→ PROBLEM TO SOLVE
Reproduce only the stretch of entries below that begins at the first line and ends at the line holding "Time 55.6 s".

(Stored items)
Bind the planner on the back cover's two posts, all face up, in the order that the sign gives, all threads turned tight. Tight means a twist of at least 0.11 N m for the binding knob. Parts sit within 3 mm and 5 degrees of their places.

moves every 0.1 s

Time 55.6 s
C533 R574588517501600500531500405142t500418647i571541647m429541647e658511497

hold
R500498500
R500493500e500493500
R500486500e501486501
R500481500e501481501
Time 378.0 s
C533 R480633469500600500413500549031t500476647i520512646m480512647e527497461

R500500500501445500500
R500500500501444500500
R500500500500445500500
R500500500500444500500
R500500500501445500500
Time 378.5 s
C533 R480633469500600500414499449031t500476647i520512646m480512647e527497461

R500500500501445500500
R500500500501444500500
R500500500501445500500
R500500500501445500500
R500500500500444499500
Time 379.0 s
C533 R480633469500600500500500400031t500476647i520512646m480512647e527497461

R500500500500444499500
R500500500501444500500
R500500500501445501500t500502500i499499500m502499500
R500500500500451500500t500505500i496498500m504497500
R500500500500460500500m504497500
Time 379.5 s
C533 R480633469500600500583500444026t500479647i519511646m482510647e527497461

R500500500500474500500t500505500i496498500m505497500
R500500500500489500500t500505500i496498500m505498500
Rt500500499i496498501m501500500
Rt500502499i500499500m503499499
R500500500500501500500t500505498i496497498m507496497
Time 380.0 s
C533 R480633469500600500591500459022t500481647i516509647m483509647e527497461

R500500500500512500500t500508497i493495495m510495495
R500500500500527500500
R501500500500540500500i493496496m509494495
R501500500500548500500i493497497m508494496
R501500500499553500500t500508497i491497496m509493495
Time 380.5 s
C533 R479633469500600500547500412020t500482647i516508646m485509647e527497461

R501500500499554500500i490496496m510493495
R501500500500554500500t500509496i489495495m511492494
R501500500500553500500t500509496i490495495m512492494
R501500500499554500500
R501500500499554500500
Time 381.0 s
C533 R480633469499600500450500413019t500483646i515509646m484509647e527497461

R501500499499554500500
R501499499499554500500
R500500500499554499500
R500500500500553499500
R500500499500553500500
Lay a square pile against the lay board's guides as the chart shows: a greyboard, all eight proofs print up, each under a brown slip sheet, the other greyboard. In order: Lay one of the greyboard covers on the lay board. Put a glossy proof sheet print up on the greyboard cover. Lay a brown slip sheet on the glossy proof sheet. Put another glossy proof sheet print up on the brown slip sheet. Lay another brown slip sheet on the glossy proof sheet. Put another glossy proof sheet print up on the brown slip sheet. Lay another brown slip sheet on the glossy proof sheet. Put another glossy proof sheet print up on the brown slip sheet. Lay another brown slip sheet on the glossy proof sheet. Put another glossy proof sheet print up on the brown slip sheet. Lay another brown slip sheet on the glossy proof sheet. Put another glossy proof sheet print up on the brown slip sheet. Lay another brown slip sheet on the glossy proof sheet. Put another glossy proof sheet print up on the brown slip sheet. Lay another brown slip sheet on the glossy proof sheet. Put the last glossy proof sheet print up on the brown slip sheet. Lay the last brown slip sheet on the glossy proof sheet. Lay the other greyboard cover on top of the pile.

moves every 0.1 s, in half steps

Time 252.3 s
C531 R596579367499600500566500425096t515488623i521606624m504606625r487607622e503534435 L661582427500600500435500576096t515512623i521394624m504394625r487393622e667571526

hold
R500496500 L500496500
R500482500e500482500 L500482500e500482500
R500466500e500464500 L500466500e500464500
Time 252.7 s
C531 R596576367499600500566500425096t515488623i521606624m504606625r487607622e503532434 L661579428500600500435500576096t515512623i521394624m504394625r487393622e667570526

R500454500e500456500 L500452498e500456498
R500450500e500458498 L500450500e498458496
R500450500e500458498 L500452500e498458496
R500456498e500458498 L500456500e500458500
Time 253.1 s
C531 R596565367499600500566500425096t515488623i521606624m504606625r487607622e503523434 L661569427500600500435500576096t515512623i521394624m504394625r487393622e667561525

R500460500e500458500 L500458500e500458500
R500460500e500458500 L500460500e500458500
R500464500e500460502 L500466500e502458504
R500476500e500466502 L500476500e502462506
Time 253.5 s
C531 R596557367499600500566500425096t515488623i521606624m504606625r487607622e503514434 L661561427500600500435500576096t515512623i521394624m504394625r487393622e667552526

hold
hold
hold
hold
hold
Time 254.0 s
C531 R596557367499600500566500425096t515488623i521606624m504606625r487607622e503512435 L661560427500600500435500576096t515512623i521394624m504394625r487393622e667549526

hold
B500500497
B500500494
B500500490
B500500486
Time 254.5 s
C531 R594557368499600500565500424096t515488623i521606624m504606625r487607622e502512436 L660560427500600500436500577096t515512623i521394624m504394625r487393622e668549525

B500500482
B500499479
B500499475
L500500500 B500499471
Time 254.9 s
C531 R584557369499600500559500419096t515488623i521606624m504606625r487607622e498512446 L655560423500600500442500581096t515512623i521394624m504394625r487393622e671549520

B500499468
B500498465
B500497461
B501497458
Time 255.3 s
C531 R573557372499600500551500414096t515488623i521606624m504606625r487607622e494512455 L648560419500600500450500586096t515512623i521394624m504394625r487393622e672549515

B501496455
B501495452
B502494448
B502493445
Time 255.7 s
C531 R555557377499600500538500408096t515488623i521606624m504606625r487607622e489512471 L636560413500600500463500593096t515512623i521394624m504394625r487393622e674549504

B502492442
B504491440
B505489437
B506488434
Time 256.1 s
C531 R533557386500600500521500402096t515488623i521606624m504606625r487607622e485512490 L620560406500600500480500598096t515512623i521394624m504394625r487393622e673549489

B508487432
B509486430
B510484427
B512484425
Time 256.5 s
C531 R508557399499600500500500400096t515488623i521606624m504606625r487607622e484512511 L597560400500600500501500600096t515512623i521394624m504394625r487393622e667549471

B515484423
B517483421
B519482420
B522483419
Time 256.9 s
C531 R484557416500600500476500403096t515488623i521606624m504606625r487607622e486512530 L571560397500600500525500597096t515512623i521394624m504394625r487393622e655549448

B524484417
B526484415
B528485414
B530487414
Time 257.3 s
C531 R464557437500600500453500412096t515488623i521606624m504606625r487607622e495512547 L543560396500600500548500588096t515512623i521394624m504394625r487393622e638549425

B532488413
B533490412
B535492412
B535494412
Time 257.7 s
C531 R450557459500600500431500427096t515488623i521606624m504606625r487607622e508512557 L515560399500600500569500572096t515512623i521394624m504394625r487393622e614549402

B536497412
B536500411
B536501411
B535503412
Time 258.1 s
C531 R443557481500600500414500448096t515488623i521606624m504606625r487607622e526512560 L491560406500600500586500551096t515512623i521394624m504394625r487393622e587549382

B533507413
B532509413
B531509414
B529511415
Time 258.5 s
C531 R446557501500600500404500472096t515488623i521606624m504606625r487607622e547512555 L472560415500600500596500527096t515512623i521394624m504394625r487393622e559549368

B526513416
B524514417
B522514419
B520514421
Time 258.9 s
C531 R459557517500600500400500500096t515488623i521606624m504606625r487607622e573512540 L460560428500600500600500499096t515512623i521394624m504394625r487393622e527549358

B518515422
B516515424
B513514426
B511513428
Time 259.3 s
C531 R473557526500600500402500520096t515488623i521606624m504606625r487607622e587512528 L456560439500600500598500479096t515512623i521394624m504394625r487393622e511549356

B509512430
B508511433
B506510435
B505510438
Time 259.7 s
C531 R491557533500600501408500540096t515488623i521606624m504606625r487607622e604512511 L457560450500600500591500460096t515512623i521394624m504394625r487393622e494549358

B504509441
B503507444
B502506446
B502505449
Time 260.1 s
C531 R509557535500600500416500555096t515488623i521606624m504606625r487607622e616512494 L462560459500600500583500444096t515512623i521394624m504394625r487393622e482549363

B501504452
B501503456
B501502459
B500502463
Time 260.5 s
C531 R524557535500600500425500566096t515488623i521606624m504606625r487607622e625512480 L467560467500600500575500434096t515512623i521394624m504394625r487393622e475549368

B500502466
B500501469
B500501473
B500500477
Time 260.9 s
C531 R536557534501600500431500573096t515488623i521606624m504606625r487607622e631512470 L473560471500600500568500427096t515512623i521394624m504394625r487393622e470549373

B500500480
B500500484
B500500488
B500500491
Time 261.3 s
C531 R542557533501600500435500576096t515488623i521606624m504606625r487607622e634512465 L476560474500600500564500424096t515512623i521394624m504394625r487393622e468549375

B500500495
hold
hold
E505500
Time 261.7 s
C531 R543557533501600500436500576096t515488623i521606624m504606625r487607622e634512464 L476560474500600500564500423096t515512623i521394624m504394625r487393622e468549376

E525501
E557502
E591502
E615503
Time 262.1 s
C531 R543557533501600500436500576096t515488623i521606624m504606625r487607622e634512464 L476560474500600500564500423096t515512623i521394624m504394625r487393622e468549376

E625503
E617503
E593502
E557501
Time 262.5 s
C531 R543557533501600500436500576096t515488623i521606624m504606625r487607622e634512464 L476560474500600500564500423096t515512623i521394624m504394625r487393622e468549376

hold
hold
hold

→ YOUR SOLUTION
Bind the planner on the back cover's two posts, all face up, in the order that the sign gives, all threads turned tight. Tight means a twist of at least 0.11 N m for the binding knob. Parts sit within 3 mm and 5 degrees of their places.

moves every 0.1 s

Time 55.6 s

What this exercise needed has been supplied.